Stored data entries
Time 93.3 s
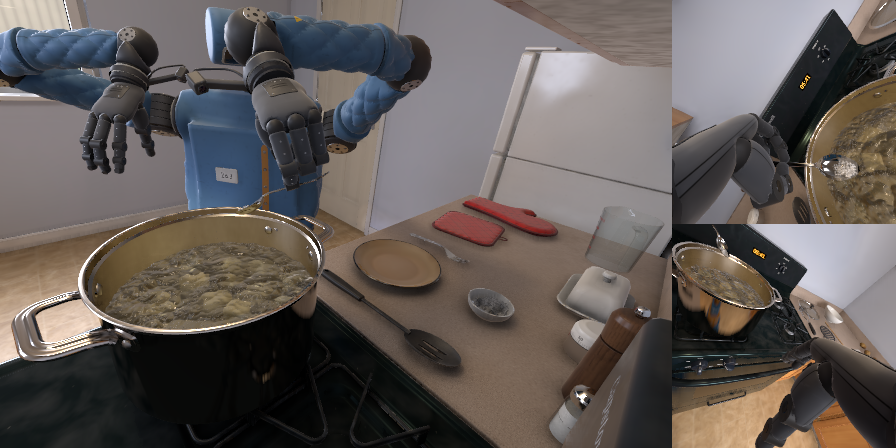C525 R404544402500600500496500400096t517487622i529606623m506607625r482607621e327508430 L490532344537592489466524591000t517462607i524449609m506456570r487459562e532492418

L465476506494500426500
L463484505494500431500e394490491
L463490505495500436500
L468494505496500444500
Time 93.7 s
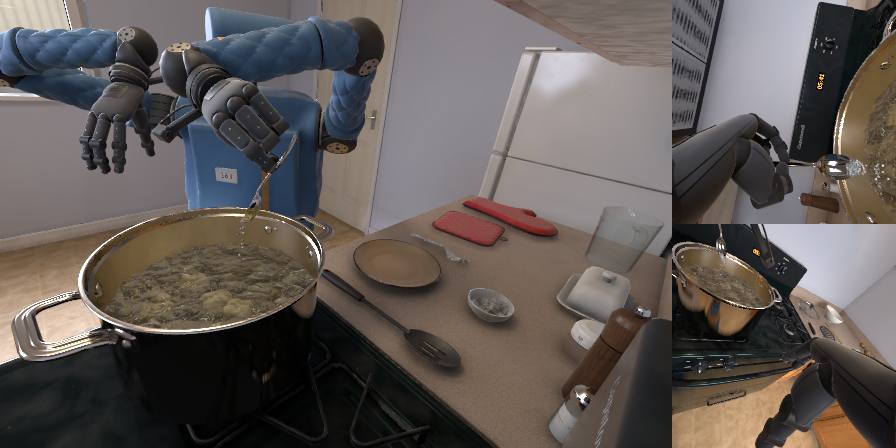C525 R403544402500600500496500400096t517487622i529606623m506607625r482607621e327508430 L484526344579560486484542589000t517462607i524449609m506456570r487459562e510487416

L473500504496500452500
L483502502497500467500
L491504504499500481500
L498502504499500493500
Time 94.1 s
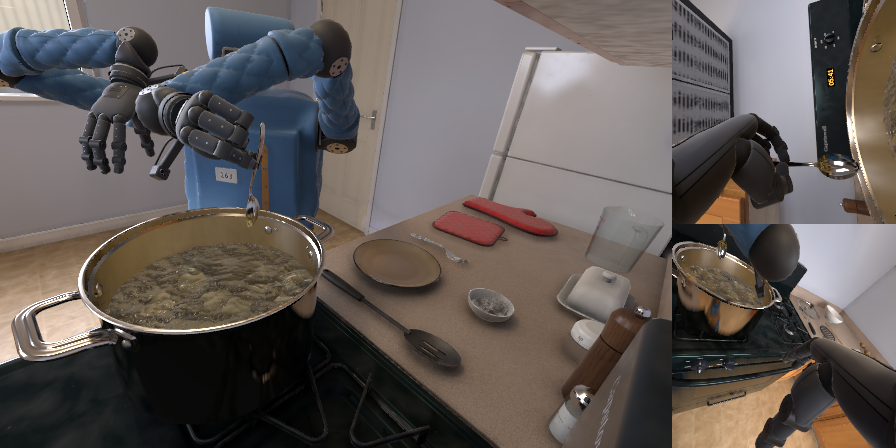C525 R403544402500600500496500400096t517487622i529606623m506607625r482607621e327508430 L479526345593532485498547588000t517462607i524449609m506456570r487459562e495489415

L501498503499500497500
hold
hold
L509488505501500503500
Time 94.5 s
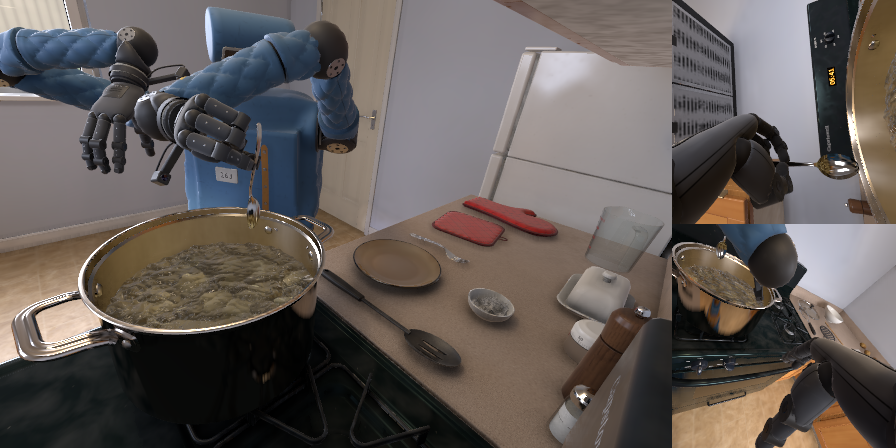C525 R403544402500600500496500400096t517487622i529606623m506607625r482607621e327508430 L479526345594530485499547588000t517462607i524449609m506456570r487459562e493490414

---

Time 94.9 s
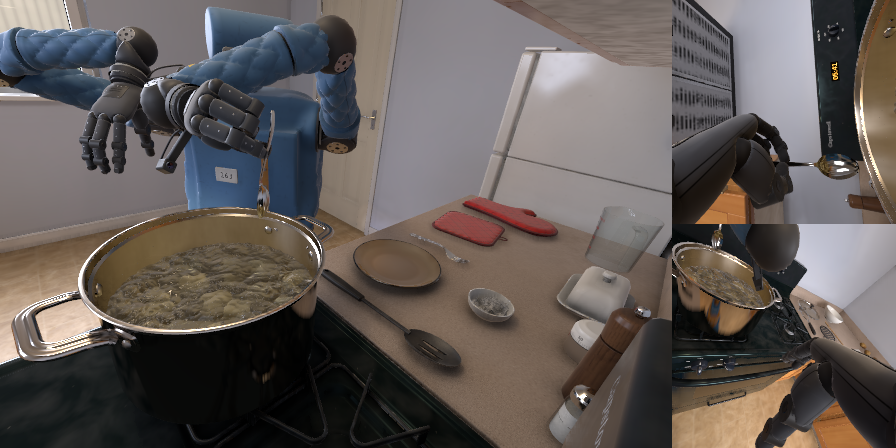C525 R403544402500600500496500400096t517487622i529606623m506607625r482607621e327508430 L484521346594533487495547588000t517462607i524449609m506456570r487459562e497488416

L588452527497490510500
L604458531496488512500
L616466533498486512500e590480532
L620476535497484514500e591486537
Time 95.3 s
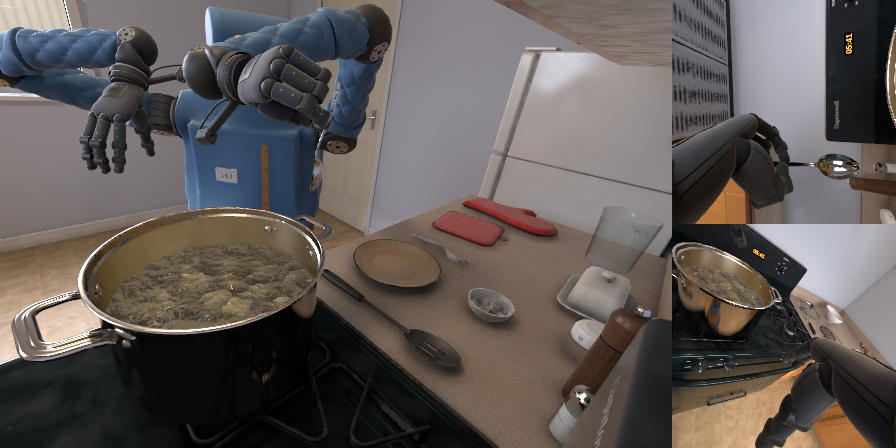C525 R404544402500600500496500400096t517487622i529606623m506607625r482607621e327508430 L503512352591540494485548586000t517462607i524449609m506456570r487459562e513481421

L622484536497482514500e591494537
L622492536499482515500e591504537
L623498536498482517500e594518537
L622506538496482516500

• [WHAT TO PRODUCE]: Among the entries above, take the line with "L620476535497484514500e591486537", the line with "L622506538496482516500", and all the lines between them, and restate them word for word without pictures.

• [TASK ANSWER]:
L620476535497484514500e591486537
Time 95.3 s
C525 R404544402500600500496500400096t517487622i529606623m506607625r482607621e327508430 L503512352591540494485548586000t517462607i524449609m506456570r487459562e513481421

L622484536497482514500e591494537
L622492536499482515500e591504537
L623498536498482517500e594518537
L622506538496482516500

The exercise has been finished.